"Ahem A Rivet's Shot" wrote in message
news:20200102170101.2f968aa3615b07006c5442d6@eircom.net...
> On Thu, 2 Jan 2020 13:51:58 -0000
> "NY" wrote:
>
>> It's scary to think that there was a time when ZIP discs were the best
>> portable format
>
> Heck when I started learning programming paper tape was the best
> portable format, when I started working at it 8 inch floppies were.
> Compared to them ZIP drives were wonderful.

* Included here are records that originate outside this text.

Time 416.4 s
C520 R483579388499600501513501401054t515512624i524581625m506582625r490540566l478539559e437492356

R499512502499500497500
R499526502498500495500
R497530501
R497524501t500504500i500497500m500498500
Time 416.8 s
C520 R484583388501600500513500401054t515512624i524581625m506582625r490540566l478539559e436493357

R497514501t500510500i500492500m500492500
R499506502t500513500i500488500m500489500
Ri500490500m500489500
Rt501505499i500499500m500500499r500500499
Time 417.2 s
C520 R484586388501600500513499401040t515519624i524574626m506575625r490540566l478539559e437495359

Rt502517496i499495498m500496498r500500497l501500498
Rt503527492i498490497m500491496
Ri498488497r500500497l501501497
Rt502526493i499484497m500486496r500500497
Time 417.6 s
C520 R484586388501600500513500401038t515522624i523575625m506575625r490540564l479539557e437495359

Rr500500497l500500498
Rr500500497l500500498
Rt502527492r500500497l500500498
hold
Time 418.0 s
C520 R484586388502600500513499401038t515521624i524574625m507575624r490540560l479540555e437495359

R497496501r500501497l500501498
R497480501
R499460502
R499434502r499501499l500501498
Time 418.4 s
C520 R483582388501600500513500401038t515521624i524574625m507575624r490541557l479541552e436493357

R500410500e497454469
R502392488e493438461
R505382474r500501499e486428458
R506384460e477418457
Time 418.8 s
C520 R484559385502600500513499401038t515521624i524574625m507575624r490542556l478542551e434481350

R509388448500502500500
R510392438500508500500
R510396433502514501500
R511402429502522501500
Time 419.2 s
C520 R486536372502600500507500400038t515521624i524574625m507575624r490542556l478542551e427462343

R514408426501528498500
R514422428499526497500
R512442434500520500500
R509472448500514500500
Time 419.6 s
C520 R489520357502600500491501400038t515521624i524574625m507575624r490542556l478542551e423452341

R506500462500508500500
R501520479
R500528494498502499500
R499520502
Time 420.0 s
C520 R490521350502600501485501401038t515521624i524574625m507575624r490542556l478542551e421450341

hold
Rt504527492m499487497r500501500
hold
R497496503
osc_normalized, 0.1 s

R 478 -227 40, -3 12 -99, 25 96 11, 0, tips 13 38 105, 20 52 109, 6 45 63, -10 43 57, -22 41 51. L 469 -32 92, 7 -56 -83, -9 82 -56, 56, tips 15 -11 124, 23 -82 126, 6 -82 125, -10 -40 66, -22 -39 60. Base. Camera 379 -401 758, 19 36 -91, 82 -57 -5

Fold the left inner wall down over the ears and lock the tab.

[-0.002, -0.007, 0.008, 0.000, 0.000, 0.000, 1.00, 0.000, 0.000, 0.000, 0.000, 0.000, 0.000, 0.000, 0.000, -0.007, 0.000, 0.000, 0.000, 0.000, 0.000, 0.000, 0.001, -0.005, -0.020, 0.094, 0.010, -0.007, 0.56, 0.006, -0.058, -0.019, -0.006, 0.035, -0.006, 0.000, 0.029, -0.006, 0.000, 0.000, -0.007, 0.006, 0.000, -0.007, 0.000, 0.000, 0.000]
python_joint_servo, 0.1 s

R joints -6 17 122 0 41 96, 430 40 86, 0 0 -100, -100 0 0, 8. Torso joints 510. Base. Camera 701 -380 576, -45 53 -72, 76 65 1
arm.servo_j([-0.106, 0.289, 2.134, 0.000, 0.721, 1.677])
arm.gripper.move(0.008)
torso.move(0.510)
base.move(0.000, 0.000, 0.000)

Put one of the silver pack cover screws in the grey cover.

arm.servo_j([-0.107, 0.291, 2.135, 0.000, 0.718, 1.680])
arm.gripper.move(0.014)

My first introduction to programming (in BASIC) was on a summer course for
schoolchildren at ICL's Beaumont training centre near Old Windsor in the
long hot summer of 1976. We had to program by writing one character in each
box of a "coding sheet" which was then transcribed to paper tape by an
operator, taken by road to a computer centre somewhere near Heathrow (I
remember us being taken there one evening), and the results were returned as
fanfold listing paper the following day. I remember another day we went to
an ICL site which had a huge computer hall with orange "wardrobes", tape
drives and "spin drier" removable disc drives; it was only about 15 years
later when I started working for ICL that I discovered that it was "the
goldfish bowl" at the BRA01 site in Bracknell; my desk in my last role at
ICL was looking through the wired glass into the machine hall, though it had
had its last mainframe removed a good few years earlier.
After the ICL course, my parents wangled for me to use a mini computer at a
teacher-training college near where we lived. The BASIC interpreter was
loaded from a very long roll of paper tape - usually by a reader that sensed
light passing through the holes or obstructed by them, but occasionally by a
mechanical "row of needles" reader if the fast reader was broken. It took
about 45 minutes to load the interpreter using the mechanical reader.
By the time I was using the Research Machines 380Z at my next school, we had
progressed to audio tape. It wasn't until I got my own micro (a Transam
Wren) that I saw my first 5 1/4" floppy - 180 KB, I think: half the 360 KB
of the later IBM PC floppy format on the same disk.
I decided that I could afford the upgrade from 16 KB (!) to 256 KB of RAM,
but I couldn't afford the upgrade from 2 floppies to 1 floppy and a 5 MB
hard drive. That was in 1981: I remember driving into central London to
collect it not many months after I passed my driving test, and with only a
paper map to guide me and not a satnav, of course.
The advances of technology in those 40-odd years have been staggering, but
then they were just as staggering in going from the first computers used at
Bletchley Park to the computers of the mid-70s.